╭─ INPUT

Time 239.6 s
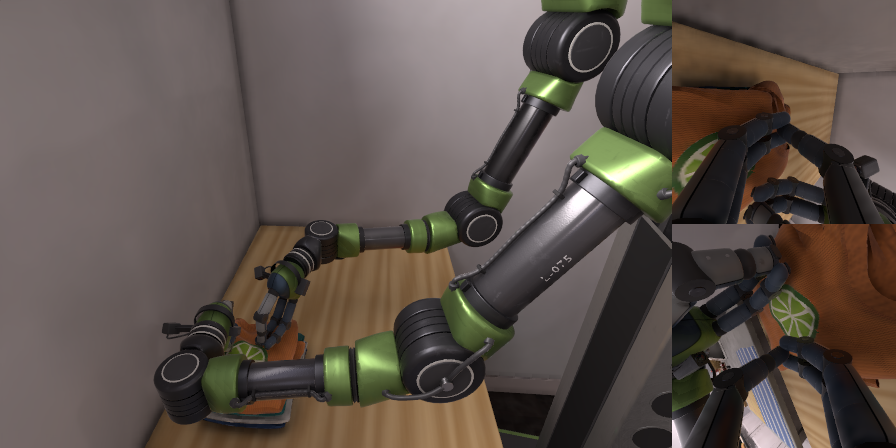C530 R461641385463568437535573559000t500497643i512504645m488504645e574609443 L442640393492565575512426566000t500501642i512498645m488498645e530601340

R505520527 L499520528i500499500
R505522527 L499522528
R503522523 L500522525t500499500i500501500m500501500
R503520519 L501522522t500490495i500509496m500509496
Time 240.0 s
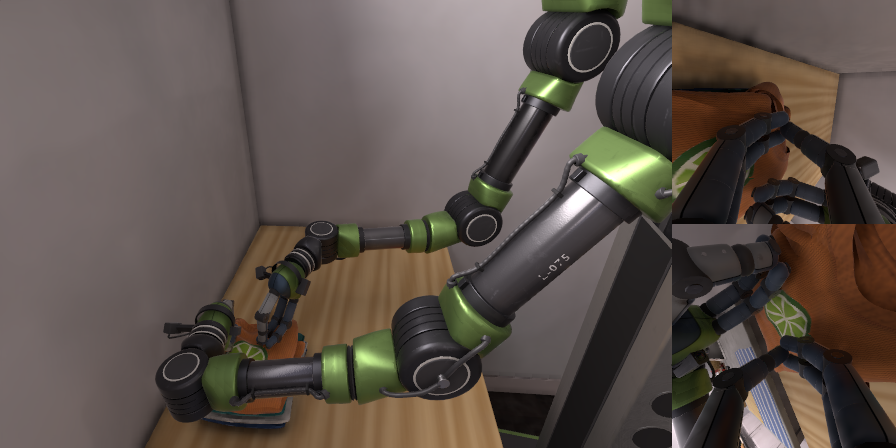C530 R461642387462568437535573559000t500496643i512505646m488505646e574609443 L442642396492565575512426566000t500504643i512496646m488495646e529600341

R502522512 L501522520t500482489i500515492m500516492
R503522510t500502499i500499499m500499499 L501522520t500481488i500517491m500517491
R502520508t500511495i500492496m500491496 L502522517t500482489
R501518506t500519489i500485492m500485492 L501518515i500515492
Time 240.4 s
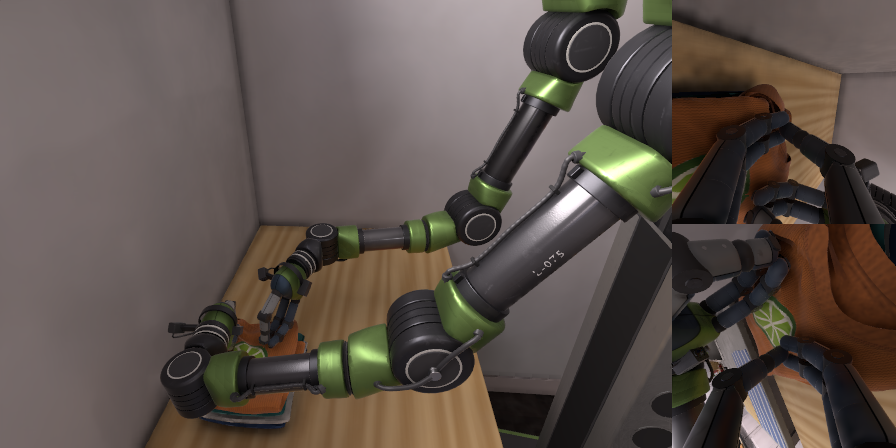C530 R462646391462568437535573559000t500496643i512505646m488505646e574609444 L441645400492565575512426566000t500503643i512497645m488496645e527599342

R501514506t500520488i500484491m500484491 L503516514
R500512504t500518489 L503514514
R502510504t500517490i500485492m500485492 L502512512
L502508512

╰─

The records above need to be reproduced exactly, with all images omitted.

Time 239.6 s
C530 R461641385463568437535573559000t500497643i512504645m488504645e574609443 L442640393492565575512426566000t500501642i512498645m488498645e530601340

R505520527 L499520528i500499500
R505522527 L499522528
R503522523 L500522525t500499500i500501500m500501500
R503520519 L501522522t500490495i500509496m500509496
Time 240.0 s
C530 R461642387462568437535573559000t500496643i512505646m488505646e574609443 L442642396492565575512426566000t500504643i512496646m488495646e529600341

R502522512 L501522520t500482489i500515492m500516492
R503522510t500502499i500499499m500499499 L501522520t500481488i500517491m500517491
R502520508t500511495i500492496m500491496 L502522517t500482489
R501518506t500519489i500485492m500485492 L501518515i500515492
Time 240.4 s
C530 R462646391462568437535573559000t500496643i512505646m488505646e574609444 L441645400492565575512426566000t500503643i512497645m488496645e527599342

R501514506t500520488i500484491m500484491 L503516514
R500512504t500518489 L503514514
R502510504t500517490i500485492m500485492 L502512512
L502508512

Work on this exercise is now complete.